For simplicity, I’m going to create DimSalesReason from the AdventureWorks database as my example. Please pardon the large amount of code in this post. I wanted to provide a fairly complete picture so you can see how the pieces fit together so I’m providing all of the SQL and Biml needed to generate the package.

Required Database Objects

My staging table is a copy of source table and looks like this:

CREATE TABLE [Staging].[SalesReason](
    [SalesReasonID] [int] NOT NULL,
    [Name] [nvarchar](50) NOT NULL,
    [ReasonType] [nvarchar](50) NOT NULL,
    [ModifiedDate] [datetime] NOT NULL
)

Here is the DDL for my dimension table:

CREATE TABLE [dbo].[DimSalesReason](
    [SalesReasonKey] int IDENTITY(1,1) NOT NULL Primary Key
    ,[SalesReasonID] int not null
    ,[SalesReasonName] nvarchar(50) not null
    ,[SalesReasonType] nvarchar(50) not null
    ,[HistoricalHashKey] varbinary(20) NOT NULL
    ,[ChangeHashKey] varbinary(20) NOT NULL
    ,[InsertDttm] datetime not null
    ,[UpdateDttm] datetime NULL
)

You’ll notice I have some audit fields in my table. UpdateDttm is the datetime when the row was last updated. InsertDttm is the datetime when the row was initially inserted. The HistoricalHashKey and ChangeHashKey are used for change detection. I may not need them in a dimension this simple, but I use them in larger/wider dimensions and I like my dimensions to be built consistently (unless they need to be tweaked for performance). The HistoricalHashKey represents the business key of the table that defines the level of uniqueness for the row in the dimension table. The ChangeHashKey represents all the other fields that are used in the dimension row. This makes it easier to determine if values have changed since I can compare just the ChangeHashKey instead of each individual field.

I also have an update table. This allows me to update in bulk rather than updating in place row by row. With a very small table, you might not notice a performance difference, but this pattern becomes much more efficient as the table grows.

CREATE TABLE [Updt].[UpdtSalesReason](
	 [SalesReasonID] int not null
	,[SalesReasonName] nvarchar(50) not null
	,[SalesReasonType] nvarchar(50) not null
	,[HistoricalHashKey] varbinary(20) NOT NULL
	,[ChangeHashKey] varbinary(20) NOT NULL
	,[InsertDttm] datetime not null
)

I use a view to do most of the transformation work (joins, business logic, etc.) for my Type 1 SCD package.

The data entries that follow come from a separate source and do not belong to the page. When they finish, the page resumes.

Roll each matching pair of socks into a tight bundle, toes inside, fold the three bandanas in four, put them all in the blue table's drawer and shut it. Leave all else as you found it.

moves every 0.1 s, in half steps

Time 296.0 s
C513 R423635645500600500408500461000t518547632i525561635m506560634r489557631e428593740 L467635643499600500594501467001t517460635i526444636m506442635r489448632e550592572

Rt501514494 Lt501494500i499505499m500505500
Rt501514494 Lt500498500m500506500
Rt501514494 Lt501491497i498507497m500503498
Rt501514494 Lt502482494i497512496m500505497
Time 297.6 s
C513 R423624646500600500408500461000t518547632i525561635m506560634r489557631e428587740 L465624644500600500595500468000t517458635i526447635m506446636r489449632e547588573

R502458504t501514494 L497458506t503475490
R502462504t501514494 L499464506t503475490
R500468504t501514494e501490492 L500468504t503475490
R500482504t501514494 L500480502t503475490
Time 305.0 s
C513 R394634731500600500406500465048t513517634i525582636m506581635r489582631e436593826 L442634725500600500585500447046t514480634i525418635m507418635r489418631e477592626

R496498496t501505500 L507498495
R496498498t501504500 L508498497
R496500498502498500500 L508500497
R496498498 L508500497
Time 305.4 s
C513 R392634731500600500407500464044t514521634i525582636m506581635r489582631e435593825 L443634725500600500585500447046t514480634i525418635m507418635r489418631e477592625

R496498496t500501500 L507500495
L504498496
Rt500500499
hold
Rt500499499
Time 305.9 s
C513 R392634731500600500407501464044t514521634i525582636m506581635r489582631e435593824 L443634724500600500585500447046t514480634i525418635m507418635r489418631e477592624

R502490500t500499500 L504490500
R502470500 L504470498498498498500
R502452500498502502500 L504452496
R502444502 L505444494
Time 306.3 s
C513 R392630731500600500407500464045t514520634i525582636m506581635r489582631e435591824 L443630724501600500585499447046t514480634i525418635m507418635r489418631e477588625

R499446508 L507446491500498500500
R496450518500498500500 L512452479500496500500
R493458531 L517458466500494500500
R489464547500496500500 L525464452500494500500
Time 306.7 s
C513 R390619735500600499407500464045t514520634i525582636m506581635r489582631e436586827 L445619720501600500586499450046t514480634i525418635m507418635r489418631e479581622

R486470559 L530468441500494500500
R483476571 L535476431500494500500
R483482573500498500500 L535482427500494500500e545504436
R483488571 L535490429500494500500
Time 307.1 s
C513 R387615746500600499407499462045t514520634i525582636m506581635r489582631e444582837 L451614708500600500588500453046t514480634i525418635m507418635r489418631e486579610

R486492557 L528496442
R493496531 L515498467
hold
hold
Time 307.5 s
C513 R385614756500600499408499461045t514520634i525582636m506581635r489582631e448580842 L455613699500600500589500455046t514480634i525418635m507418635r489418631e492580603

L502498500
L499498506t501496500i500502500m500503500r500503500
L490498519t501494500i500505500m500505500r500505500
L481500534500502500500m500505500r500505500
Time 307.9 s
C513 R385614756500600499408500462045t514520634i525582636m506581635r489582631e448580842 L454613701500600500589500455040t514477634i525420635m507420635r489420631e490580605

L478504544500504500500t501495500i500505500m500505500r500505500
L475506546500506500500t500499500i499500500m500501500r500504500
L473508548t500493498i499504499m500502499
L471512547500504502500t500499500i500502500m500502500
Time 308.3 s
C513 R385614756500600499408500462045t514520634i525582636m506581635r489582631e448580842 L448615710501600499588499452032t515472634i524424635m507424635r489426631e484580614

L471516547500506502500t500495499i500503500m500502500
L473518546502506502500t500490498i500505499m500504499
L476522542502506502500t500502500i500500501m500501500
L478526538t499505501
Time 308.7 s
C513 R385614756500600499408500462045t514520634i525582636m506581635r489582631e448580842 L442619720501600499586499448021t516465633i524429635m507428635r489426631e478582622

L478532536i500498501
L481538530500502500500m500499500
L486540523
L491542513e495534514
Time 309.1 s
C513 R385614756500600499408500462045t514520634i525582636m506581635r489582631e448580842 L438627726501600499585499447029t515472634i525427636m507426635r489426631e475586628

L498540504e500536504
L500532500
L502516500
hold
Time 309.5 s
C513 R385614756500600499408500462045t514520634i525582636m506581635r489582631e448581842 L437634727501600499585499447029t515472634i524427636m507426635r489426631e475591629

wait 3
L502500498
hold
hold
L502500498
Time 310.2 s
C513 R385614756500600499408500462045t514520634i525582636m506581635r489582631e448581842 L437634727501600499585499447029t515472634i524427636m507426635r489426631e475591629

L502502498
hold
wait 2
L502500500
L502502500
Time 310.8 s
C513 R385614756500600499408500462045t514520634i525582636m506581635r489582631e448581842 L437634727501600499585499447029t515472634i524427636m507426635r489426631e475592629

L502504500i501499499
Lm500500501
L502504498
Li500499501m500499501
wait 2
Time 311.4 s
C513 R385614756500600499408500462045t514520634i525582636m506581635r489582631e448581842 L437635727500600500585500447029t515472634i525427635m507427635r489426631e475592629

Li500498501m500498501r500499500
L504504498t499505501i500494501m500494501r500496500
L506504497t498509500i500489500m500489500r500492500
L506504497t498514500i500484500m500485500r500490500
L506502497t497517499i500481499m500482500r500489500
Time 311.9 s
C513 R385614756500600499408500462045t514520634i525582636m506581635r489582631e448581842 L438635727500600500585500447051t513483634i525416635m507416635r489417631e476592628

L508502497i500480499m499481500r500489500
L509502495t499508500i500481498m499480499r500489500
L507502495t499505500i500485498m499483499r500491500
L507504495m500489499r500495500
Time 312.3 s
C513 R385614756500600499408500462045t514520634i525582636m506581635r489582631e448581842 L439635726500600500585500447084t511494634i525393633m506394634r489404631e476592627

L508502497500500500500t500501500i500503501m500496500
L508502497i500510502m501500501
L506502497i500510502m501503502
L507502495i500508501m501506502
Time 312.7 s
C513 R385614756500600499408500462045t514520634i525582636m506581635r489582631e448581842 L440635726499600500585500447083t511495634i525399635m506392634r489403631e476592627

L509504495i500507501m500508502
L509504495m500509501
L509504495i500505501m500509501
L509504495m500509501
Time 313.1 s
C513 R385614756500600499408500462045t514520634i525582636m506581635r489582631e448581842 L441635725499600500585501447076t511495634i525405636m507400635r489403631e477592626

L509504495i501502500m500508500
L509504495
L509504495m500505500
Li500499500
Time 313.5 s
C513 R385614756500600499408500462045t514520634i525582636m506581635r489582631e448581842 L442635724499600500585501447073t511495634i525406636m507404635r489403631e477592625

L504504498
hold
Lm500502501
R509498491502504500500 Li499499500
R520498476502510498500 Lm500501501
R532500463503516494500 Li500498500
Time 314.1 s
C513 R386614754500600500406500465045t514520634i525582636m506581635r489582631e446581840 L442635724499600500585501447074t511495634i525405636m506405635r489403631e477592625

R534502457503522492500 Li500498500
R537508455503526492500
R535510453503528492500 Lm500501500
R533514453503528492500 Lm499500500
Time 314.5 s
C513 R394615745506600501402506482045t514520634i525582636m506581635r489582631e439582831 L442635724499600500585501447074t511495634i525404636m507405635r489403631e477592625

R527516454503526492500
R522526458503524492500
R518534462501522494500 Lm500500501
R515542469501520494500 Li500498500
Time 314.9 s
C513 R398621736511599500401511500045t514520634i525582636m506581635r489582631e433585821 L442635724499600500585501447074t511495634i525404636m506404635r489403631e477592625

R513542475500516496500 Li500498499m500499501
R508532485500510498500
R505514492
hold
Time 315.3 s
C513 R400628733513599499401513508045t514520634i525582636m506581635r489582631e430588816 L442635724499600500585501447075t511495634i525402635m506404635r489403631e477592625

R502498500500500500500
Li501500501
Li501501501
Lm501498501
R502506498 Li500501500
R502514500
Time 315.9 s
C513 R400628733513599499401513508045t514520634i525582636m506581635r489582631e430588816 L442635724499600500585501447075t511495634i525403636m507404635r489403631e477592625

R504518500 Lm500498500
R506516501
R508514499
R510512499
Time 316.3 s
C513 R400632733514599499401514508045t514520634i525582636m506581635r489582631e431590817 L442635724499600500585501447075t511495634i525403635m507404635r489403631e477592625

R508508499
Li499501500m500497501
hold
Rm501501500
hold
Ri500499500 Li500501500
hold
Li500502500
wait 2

Here’s my view for the SalesReasonDimension:

Create View [Staging].[DimSalesReason] as
With SalesReasonData as (
	Select	 [SalesReasonID] 
		,[Name] as [SalesReasonName] 
		,[ReasonType] as [SalesReasonType] 
		,CONVERT(VARBINARY(20), HASHBYTES('MD5', CONCAT(SalesReasonID, ' '))) 
                                                               AS [HistoricalHashKey]
		,CONVERT(VARBINARY(20), HASHBYTES('MD5', CONCAT(Name, ' ', ReasonType))) 
                                                                   AS [ChangeHashKey]
		,CURRENT_TIMESTAMP as InsertDttm
		,CURRENT_TIMESTAMP as UpdtDttm
		from 
		[Staging].[SalesReason]
	UNION 
	Select	-1 as [SalesReasonID]
	   , 'Unknown' as [SalesReasonName]
	   , 'Unknown' as [SalesReasonType]
	   ,CONVERT(VARBINARY(20), HASHBYTES('MD5', CONCAT(-1, ' '))) 
                                                               AS [HistoricalHashKey]
	   ,CONVERT(VARBINARY(20), HASHBYTES('MD5', CONCAT('Unknown', ' ', 'Unknown')))
                                                               AS [ChangeHashKey]
	   ,CURRENT_TIMESTAMP as InsertDttm
           ,CURRENT_TIMESTAMP as UpdtDttm
)
Select SalesReasonID
	   , SalesReasonName
	   , SalesReasonType
	   , HistoricalHashKey
	   , ChangeHashKey
	   , CONVERT(VARCHAR(34), HistoricalHashKey, 1) AS HistoricalHashKeyASCII
	   , CONVERT(VARCHAR(34), ChangeHashKey, 1) AS ChangeHashKeyASCII 
	   , InsertDttm
	   , UpdtDttm
from SalesReasonData

Using a view to do the transformation work allows me to use the SQL Server engine to do the things it is good at (joins, case statements, conversions) and SSIS to do the things it is good at (controlling the flow of data). It also makes it easy to create a design pattern in Biml that is abstract enough that it easily fits most SCD 1 scenarios. The hashkey fields allow me to do a lookup on one field to determine if the row already exists in the dimension table and a quick comparison to determine if any of the values for that row have changed. I chose to use an MD5 hash because I think it is a good balance of speed/size and collision risk. You may feel differently (others prefer SHA1 due to lower collision risk). On a dimension this size, the difference probably isn’t noticeable.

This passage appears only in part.